The whole time you never let on at all. That is so arousing. I hope, looking back, and presently in my fantasies when I masturbate, that you were reading my stories and masturbating too.

And, now after all these years, whenever I write, I write for you. I write and imagine you reading them. I know in my heart that whenever you leave comments they are a kind of encouragement. I also know that for you, if and when you do read them, they are just fodder for your own knowledge. I wonder if you might employ some of the tactics in your own life. Do you derive hints or clues for your own sex life? Do you see something in my stories that you relate to and try to implement in your own bedroom? I am hopeful that you do, but deep down I think I realize your engagements with my content are just words of encouragement for me, a reflection of your generosity and love in your heart for what we once shared. It's lovely and I cannot thank you enough.

I recently began thinking that I might be ready for a relationship so I rejoined Tinder. We'll see how that goes. For the most part, when I see a woman that I think looks attractive, it doesn't take long before I envision what it might be like to be in a relationship with them. It doesn't take long before that takes a bad turn and I envision a badgering woman who can't keep her nose out of my business. I don't think I'll find anyone soon, but that doesn't bother me. I have work and my boys to fill up my life.
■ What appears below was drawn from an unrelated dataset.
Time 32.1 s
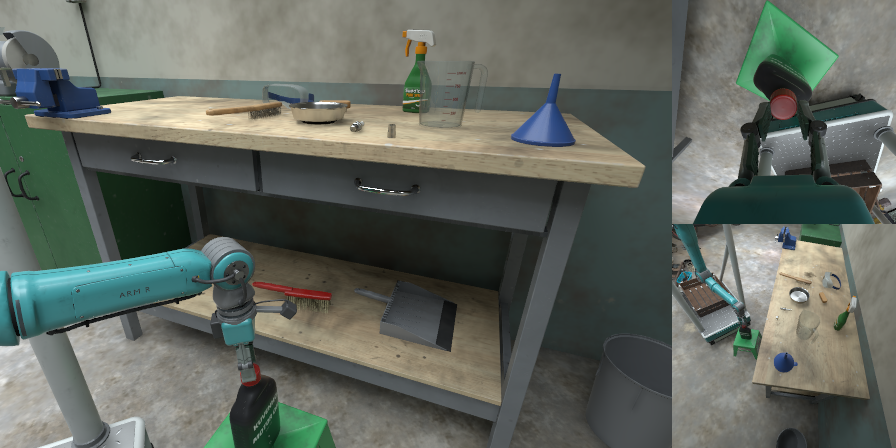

I miss you and your face, your eyes, the pics you shared whenever you got mani/pedis. I have a bunch of saved conversations we had back then that I like to read. There's one where it ends with you tasking me with an assignment. You told me to put on a pair of my favorite panties. You told me to masturbate into them and then fall asleep with my cum filled panties. I do that often and I pretend you are asking me to do it. When you first asked me to do it, I wore a pair of burgundy full-cut VFs and I still remember how arousing that was to do because I had in my mind that I must do it. I edged myself repeatedly for as long as I could bare it and when I ejaculated I covered my clit with my panties and let myself ejaculate without touching myself and filled my panties up with sperm. Now I love that feeling. Satin and nylon mixed with slippery sperm. I fall asleep and when I wake in the morning I am hard again. Like the first time I always slip off my panties and suckle the satiny fabric until I ejaculate again.

So many wonderful ways for me to arouse myself. So lovely A. You are a beautiful woman.